The geometric model of internal gear meshing illustrates the engagement between the planetary gear and the internal gear, highlighting critical points such as the pitch point and meshing boundaries. This visualization aids in understanding the curvature variations and their impact on lubrication.
In our analysis, we consider different gear transmission types: standard, positive transmission, negative transmission, and equal modification transmission. The modification coefficient sums for the internal gear and planetary gear are defined as \( x_{\Sigma} = x_3 – x_2 \), where \( x_3 \) and \( x_2 \) are the modification coefficients of the internal gear and planetary gear, respectively. The meshing angle \( \alpha_{rp} \) is derived from the non-backlash meshing equation:
$$ x_{\Sigma} = \frac{z_3 – z_2}{2 \tan \alpha} (\text{inv} \alpha_{rp} – \text{inv} \alpha) $$
where \( \alpha = 20^\circ \) is the standard pressure angle, and \( z_3 \) and \( z_2 \) are the tooth numbers. The following table summarizes the parameters for different transmission types:
| Transmission Type | Modification Sum \( x_{\Sigma} \) | Meshing Angle \( \alpha_{rp} \) (°) | Center Distance (mm) |
|---|---|---|---|
| Standard | 0 | 20 | 102 |
| Positive | 0.2545 | 20.754 | 102.5 |
| Negative | -0.2 | 19.37 | 101.6 |
| Equal Modification | 0 | 20 | 102 |
The load spectrum along the meshing line shows variations due to single and double tooth contact zones, affecting the lubrication conditions. For internal gears, the entrainment velocity and slide-to-roll ratio change during meshing, influencing the film thickness and temperature rise. The comprehensive curvature radius and entrainment velocity are higher in positive transmission, leading to improved lubrication.
The central film thickness \( h_c \) and minimum film thickness \( h_{\text{min}} \) are critical parameters. In positive transmission, the film thickness is maximized due to increased entrainment velocity, while negative transmission results in thinner films. The friction coefficient \( \mu \) and maximum temperature rise \( \Delta T_{\text{max}} \) are minimized in positive transmission, reducing the risk of thermal scuffing. The oil film stiffness \( k_h \) is lower in positive transmission because of the thicker film, which is easier to compress.

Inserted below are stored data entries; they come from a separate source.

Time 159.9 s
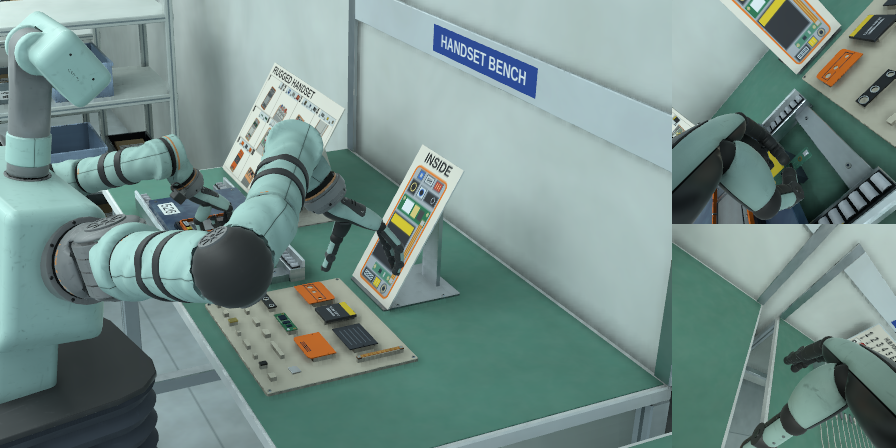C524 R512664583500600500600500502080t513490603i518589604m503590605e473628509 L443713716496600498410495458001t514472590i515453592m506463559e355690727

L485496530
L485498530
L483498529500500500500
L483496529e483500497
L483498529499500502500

For internal gear manufacturers, optimizing the modification coefficients is essential. Increasing the modification sum \( x_{\Sigma} \) in positive transmission further enhances the film thickness and reduces friction, but it decreases the oil film stiffness, potentially affecting dynamic stability. The following table presents results for different modification sums in positive transmission:
| Modification Sum \( x_{\Sigma} \) | Central Film Thickness (μm) | Friction Coefficient | Max Temperature Rise (K) | Oil Film Stiffness (GN/m²) |
|---|---|---|---|---|
| 0.0502 | 0.45 | 0.032 | 45 | 1.8 |
| 0.1516 | 0.52 | 0.028 | 42 | 1.6 |
| 0.2545 | 0.58 | 0.025 | 38 | 1.4 |
The relationship between modification sum and comprehensive curvature radius is expressed as:
$$ R(K) \propto x_{\Sigma} $$
which directly affects the entrainment velocity and film thickness. The central film pressure decreases with increasing film thickness, as shown by the Reynolds equation. The oil film stiffness derivation relies on the load-film thickness relationship, and for internal gears, it is crucial to balance lubrication improvement with stiffness requirements.
In conclusion, positive transmission in internal gears offers the best lubrication performance, with thicker films, lower friction, and reduced temperature rise. Increasing the modification sum in positive transmission further improves these characteristics but compromises oil film stiffness. Internal gear manufacturers should consider these factors in design to enhance thermal scuffing resistance and overall efficiency. Future work could explore dynamic loads and surface roughness effects on TEHL behavior.